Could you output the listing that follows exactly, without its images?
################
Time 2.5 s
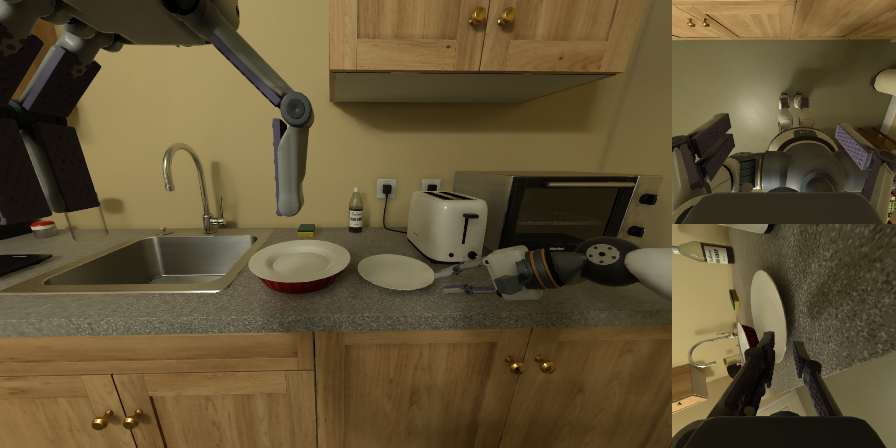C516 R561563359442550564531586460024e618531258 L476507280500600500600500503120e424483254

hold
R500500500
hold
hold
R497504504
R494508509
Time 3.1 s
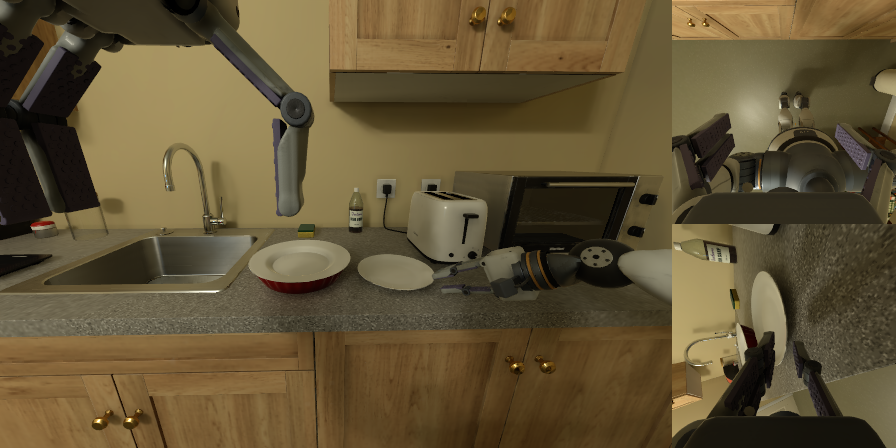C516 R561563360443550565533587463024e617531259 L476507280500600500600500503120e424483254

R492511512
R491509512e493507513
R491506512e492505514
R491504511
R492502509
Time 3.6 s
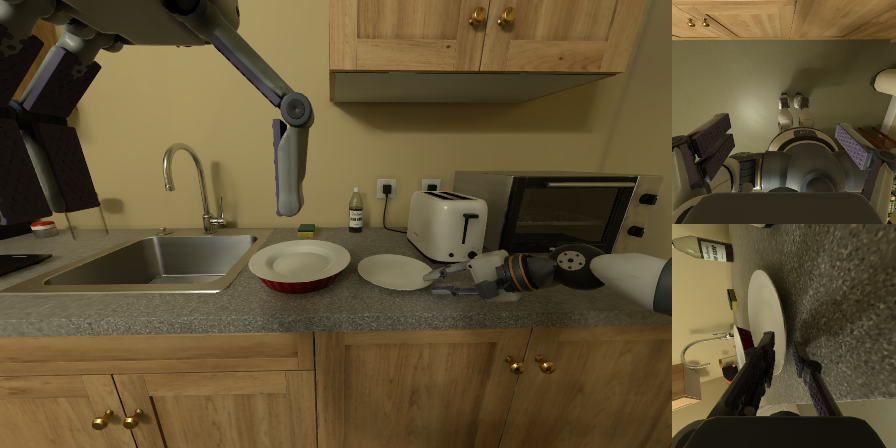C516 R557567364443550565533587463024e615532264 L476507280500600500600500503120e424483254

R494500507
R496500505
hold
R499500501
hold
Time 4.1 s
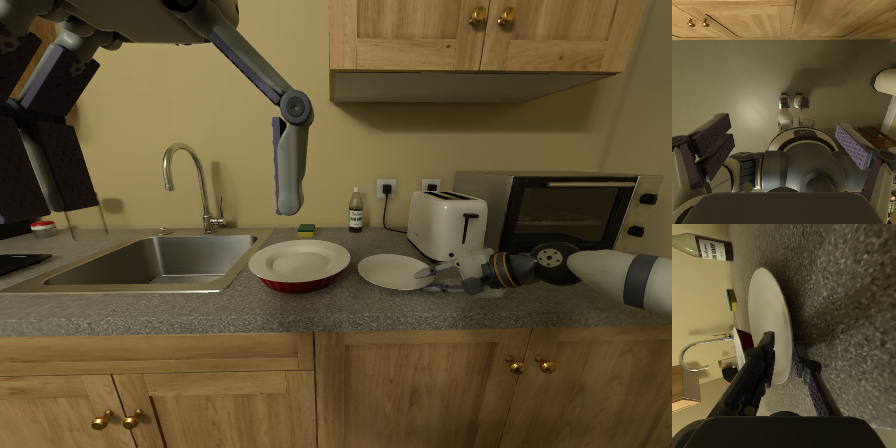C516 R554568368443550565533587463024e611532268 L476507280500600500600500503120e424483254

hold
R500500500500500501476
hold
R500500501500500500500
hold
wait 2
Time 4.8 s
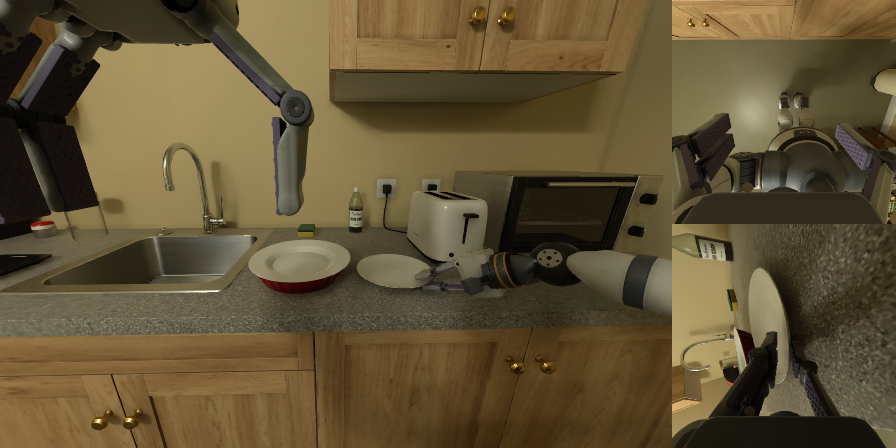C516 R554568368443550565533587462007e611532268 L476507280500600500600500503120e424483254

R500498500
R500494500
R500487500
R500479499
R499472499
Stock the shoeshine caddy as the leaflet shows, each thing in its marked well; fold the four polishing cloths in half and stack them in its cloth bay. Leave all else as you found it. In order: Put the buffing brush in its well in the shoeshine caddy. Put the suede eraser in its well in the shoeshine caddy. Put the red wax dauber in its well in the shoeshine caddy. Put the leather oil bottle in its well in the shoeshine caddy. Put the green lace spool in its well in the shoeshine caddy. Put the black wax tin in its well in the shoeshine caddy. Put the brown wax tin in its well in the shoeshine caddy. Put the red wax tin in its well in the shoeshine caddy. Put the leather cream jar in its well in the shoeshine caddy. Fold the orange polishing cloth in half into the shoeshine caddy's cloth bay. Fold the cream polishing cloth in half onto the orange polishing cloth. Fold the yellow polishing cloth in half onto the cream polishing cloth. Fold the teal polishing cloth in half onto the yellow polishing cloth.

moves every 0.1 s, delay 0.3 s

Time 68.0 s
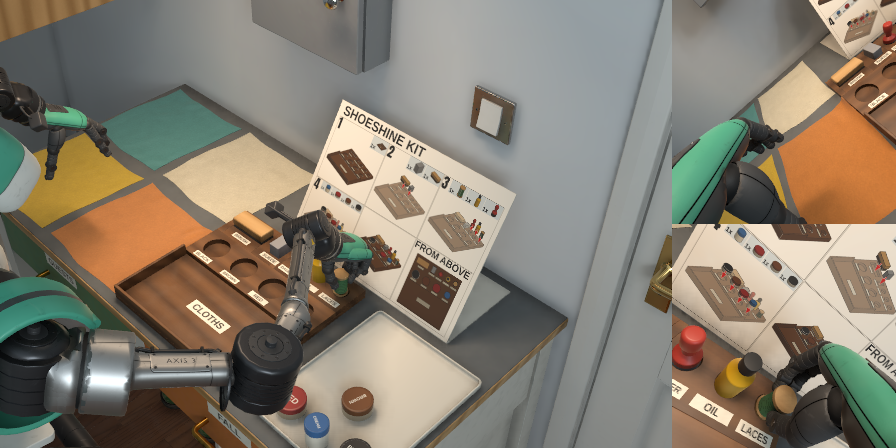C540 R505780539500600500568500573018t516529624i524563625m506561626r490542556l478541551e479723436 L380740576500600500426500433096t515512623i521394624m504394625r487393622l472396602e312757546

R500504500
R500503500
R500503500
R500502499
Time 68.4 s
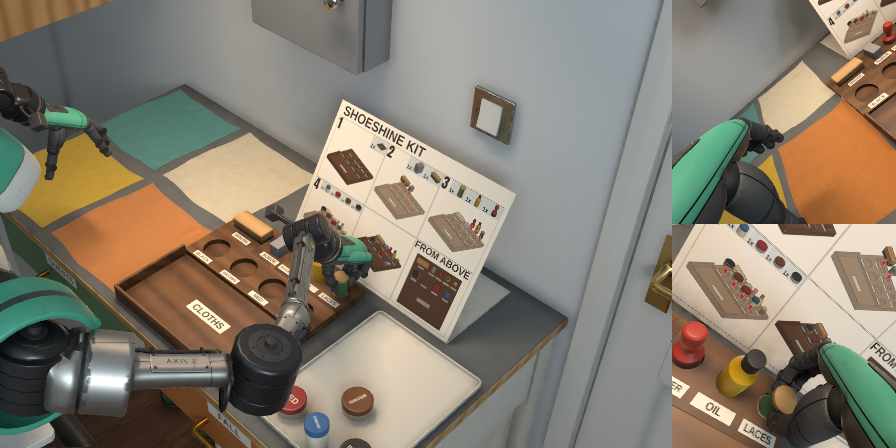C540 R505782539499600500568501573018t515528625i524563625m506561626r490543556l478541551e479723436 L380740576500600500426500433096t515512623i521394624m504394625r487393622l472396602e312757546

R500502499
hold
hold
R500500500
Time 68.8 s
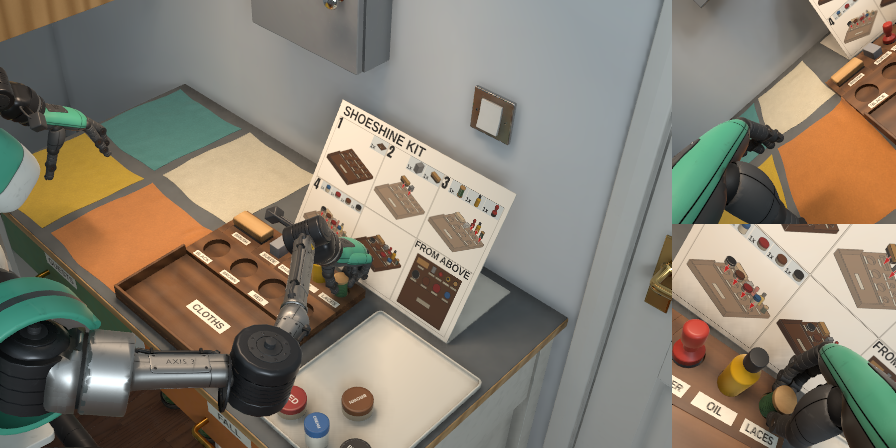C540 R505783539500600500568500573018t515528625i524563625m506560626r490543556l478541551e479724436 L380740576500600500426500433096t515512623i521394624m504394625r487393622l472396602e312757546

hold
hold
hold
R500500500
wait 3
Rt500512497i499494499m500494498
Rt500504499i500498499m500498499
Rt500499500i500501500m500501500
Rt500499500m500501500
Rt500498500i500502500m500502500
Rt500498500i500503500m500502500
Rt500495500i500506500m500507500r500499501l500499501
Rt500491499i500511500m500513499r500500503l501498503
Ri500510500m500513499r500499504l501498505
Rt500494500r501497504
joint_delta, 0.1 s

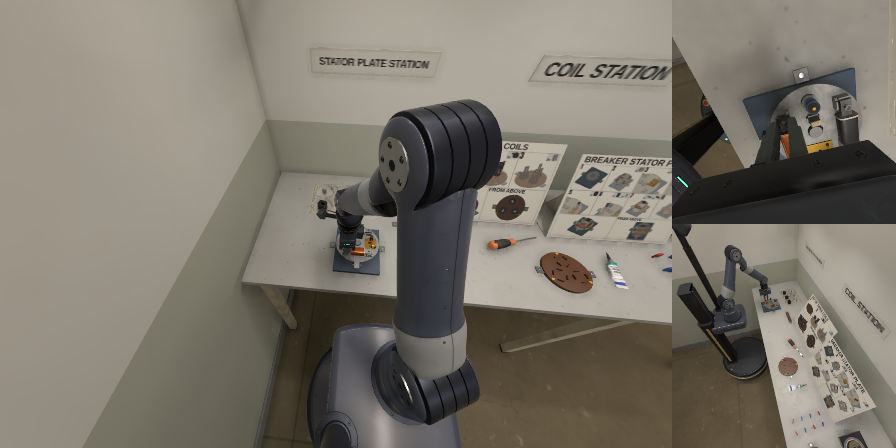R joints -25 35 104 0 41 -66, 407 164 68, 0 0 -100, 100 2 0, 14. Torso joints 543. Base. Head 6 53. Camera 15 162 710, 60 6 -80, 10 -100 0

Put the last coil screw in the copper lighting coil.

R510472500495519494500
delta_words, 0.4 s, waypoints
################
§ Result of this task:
Time 2.5 s
C516 R561563359442550564531586460024e618531258 L476507280500600500600500503120e424483254

hold
R500500500
hold
hold
R497504504
R494508509
Time 3.1 s
C516 R561563360443550565533587463024e617531259 L476507280500600500600500503120e424483254

R492511512
R491509512e493507513
R491506512e492505514
R491504511
R492502509
Time 3.6 s
C516 R557567364443550565533587463024e615532264 L476507280500600500600500503120e424483254

R494500507
R496500505
hold
R499500501
hold
Time 4.1 s
C516 R554568368443550565533587463024e611532268 L476507280500600500600500503120e424483254

hold
R500500500500500501476
hold
R500500501500500500500
hold
wait 2
Time 4.8 s
C516 R554568368443550565533587462007e611532268 L476507280500600500600500503120e424483254

R500498500
R500494500
R500487500
R500479499
R499472499
Stock the shoeshine caddy as the leaflet shows, each thing in its marked well; fold the four polishing cloths in half and stack them in its cloth bay. Leave all else as you found it. In order: Put the buffing brush in its well in the shoeshine caddy. Put the suede eraser in its well in the shoeshine caddy. Put the red wax dauber in its well in the shoeshine caddy. Put the leather oil bottle in its well in the shoeshine caddy. Put the green lace spool in its well in the shoeshine caddy. Put the black wax tin in its well in the shoeshine caddy. Put the brown wax tin in its well in the shoeshine caddy. Put the red wax tin in its well in the shoeshine caddy. Put the leather cream jar in its well in the shoeshine caddy. Fold the orange polishing cloth in half into the shoeshine caddy's cloth bay. Fold the cream polishing cloth in half onto the orange polishing cloth. Fold the yellow polishing cloth in half onto the cream polishing cloth. Fold the teal polishing cloth in half onto the yellow polishing cloth.

moves every 0.1 s, delay 0.3 s

Time 68.0 s
C540 R505780539500600500568500573018t516529624i524563625m506561626r490542556l478541551e479723436 L380740576500600500426500433096t515512623i521394624m504394625r487393622l472396602e312757546

R500504500
R500503500
R500503500
R500502499
Time 68.4 s
C540 R505782539499600500568501573018t515528625i524563625m506561626r490543556l478541551e479723436 L380740576500600500426500433096t515512623i521394624m504394625r487393622l472396602e312757546

R500502499
hold
hold
R500500500
Time 68.8 s
C540 R505783539500600500568500573018t515528625i524563625m506560626r490543556l478541551e479724436 L380740576500600500426500433096t515512623i521394624m504394625r487393622l472396602e312757546

hold
hold
hold
R500500500
wait 3
Rt500512497i499494499m500494498
Rt500504499i500498499m500498499
Rt500499500i500501500m500501500
Rt500499500m500501500
Rt500498500i500502500m500502500
Rt500498500i500503500m500502500
Rt500495500i500506500m500507500r500499501l500499501
Rt500491499i500511500m500513499r500500503l501498503
Ri500510500m500513499r500499504l501498505
Rt500494500r501497504
joint_delta, 0.1 s

R joints -25 35 104 0 41 -66, 407 164 68, 0 0 -100, 100 2 0, 14. Torso joints 543. Base. Head 6 53. Camera 15 162 710, 60 6 -80, 10 -100 0

Put the last coil screw in the copper lighting coil.

R510472500495519494500
delta_words, 0.4 s, waypoints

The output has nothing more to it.